There are some people, however, who don't think my house is as cute as I do, and they aren't shy about expressing that opinion. I don't understand this kind of person. Who walks into someone's house (the first house they've ever owned) and says things like, "Well you certainly have your work cut out for you" or "It looks a lot better than the last time I was here"? The kind of person who doesn't get invited to the housewarming party, that's who.

Luckily, I'm the sort of gal who takes life's lemons and makes lemonade. Yep. I'm using those comments as a catalyst to turn myself into a more assertive person. So the next time someone makes a rude comment about my tiny house, my plans for reproduction, or my iffy cooking skills, I'll smile sweetly and retort with a backhanded remark about their weight or female pattern baldness. :)

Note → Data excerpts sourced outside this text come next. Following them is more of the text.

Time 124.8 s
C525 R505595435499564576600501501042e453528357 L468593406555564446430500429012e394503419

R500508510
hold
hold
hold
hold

I once read that getting pregnant is the single most unoriginal thing a woman could do. Of course that's true, but it doesn't stop millions of women from wanting it every day. And it doesn't stop me from wanting to get pregnant either. I strive for the unimaginative, what can I say?

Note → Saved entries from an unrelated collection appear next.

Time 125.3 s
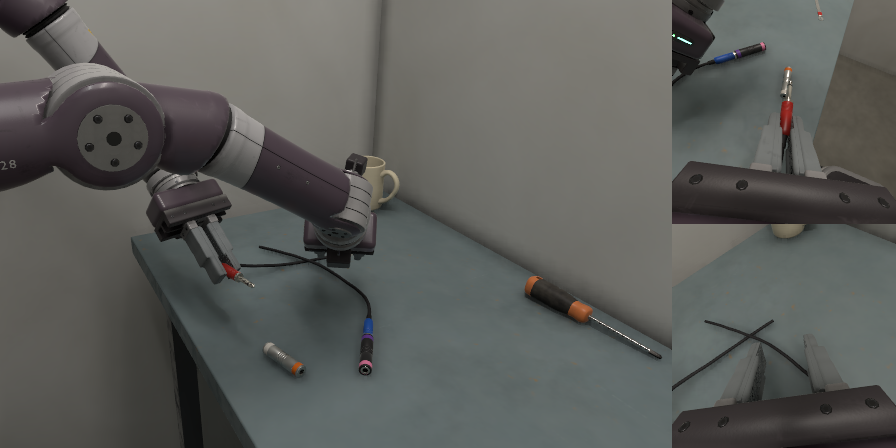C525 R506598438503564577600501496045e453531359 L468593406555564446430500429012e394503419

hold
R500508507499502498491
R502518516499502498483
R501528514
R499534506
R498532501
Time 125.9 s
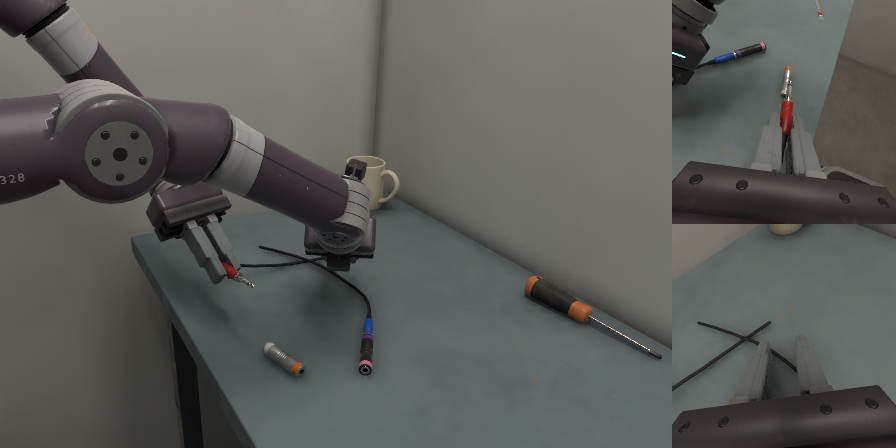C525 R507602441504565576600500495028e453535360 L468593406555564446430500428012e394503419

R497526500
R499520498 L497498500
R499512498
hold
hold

In the 6 or so months that the hubs and I have been trying, I've gotten really good at making myself think I could be pregnant because I have indigestion, or my boobs hurt, or I have cramps, I'm moody, I'm breaking out, bloated, tired, hungry, thirsty, dizzy, gassy, have a funny taste in my mouth, am peeing more often than usual, more sensitive to odors... And then each month I am devastated to discover that I am, in fact, still unfruitful. I now believe that most women who claim it was these signs that proved to them they were pregnant were just hyperanalytical about their bodily changes while trying to conceive, and probably always had the same symptoms every month right before they started their periods, they just never paid close enough attention before to realize it.

At any rate, I am vowing to stop analyzing every feeling I have, mostly because it's driving me banana frickin sandwich trying to figure out if my right boob hurts more on the side or on the top, and what that means is going on in my uterus. I wouldn't be surprised if it was driving the hubs crazy either... But being a woman, I am naturally prone to being overly analytical, so this should prove to be a big challenge. Let's see how long it lasts.